JCDR - Register at Journal of Clinical and Diagnostic Research
Journal of Clinical and Diagnostic Research, ISSN - 0973 - 709X
Dentistry Section DOI : 10.7860/JCDR/2015/13024.6225
Year : 2015 | Month : Jul | Volume : 9 | Issue : 7 Full Version Page : ZC65 - ZC67

An in vitro Evaluation of Microleakage of Posterior Teeth Restored with Amalgam, Composite and Zirconomer – A Stereomicroscopic Study

Mayank U. Patel1, Sandhya Kapoor Punia2, Surekha Bhat3, Gautam Singh4, Rahul Bhargava5, Pravesh Goyal6, Swapnil Oza7, Chirag M. Raiyani8

1Post Graduate Student, Department of Conservative Dentistry and Endodontics, Darshan Dental College, Udaipur, India.
2Reader, Department of Conservative Dentistry and Endodontics, Darshan Dental College, Udaipur, India.
3Professor & H.O.D., Department of Conservative Dentistry and Endodontics, Darshan Dental College, Udaipur, India.
4Reader, Department of Conservative Dentistry and Endodontics, Darshan Dental College, Udaipur, India.
5Reader, Department of Conservative Dentistry and Endodontics, Darshan Dental College, Udaipur, India.
6Post Graduate Student, Department of Conservative Dentistry and Endodontics, Darshan Dental College, Udaipur, India.
7Senior Lecturer, Department of Community and Preventive Dentistry, Darshan Dental College, Udaipur, India.
8Post Graduate Student, Department of Pedodontics and Preventive Dentistry, Darshan Dental College, Udaipur, India.

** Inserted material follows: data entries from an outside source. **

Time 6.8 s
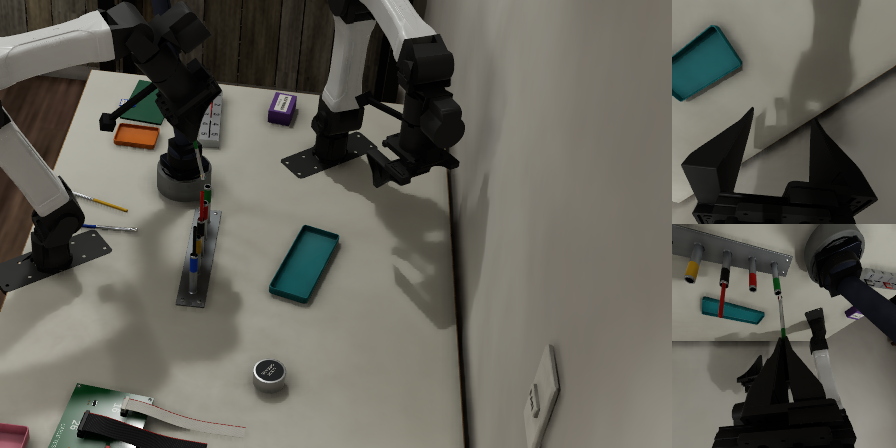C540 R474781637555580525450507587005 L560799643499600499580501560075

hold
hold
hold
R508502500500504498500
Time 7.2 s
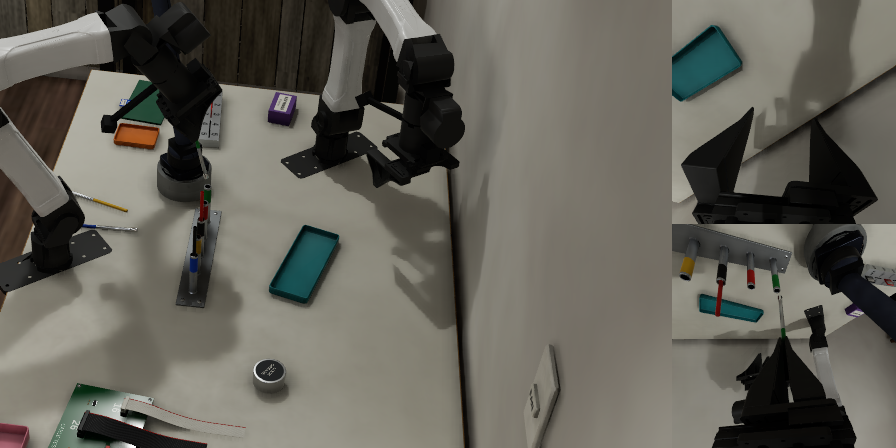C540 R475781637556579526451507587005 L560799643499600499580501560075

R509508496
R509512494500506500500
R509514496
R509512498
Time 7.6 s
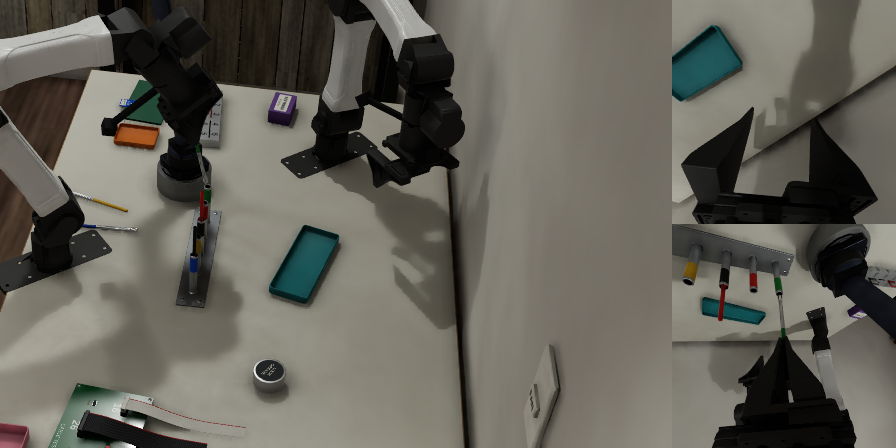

NAME, ADDRESS, E-MAIL ID OF THE CORRESPONDING AUTHOR: Dr. Mayank U. Patel, Post Graduate Student, Department of Conservative Dentistry and Endodontics, Darshan Dental College, Udaipur, India.
E-mail: mayankakbari@gmail.com
Abstract

Background

Numerous restorative materials are being used in dentistry to achieve adequate strength and restore aesthetics. However, a perfect ideal restorative material has still eluded dentist. Dental amalgam is versatile material with self-sealing property, but is unaesthetic. Other restorative materials like, composites require conservative preparation, but exhibits polymerisation shrinkage resulting in microleakage. To overcome these drawbacks a high strength restorative material reinforced with ceramic and zirconia fillers known as zirconomer has been introduced. The aim of this study was to evaluate the micro-leakage of these three different restorative materials.

Materials and Methods

Thirty non-carious human permanent first and divond molars were utilized in this study. Class I cavities were prepared on the occlusal surface; cavities were then restored with amalgam, composite and zirconomer as per manufacture’s instruction. All samples were stored for 24 hours in distilled water followed by thermocycling. The entire tooth surface was painted with two coats of varnish to within 1mm of the restoration margins. The teeth were immersed in dye. Teeth were divtioned and observed under stereomicroscope.

Results

In this study the zirconomer exhibited the highest micro leakage as compared to composite and amalgam but composite having higher micro leakage as compared to amalgam and lower micro leakage as compared to zirconomer.

Conclusion

Even though composite and amalgam are being marketed aggressively and new material like zirconomer are on origin, amalgam still proves to be one of the best materials.

Keywords

Introduction

Marginal microleakage is commonly observed with various restorative materials which can lead to marginal staining and secondary caries and if not treated in time, it can cause pulpal pathology. These factors have been cited as the main reasons for restoration replacement. Controlling microleakage has always been an important goal of operative dentistry [1].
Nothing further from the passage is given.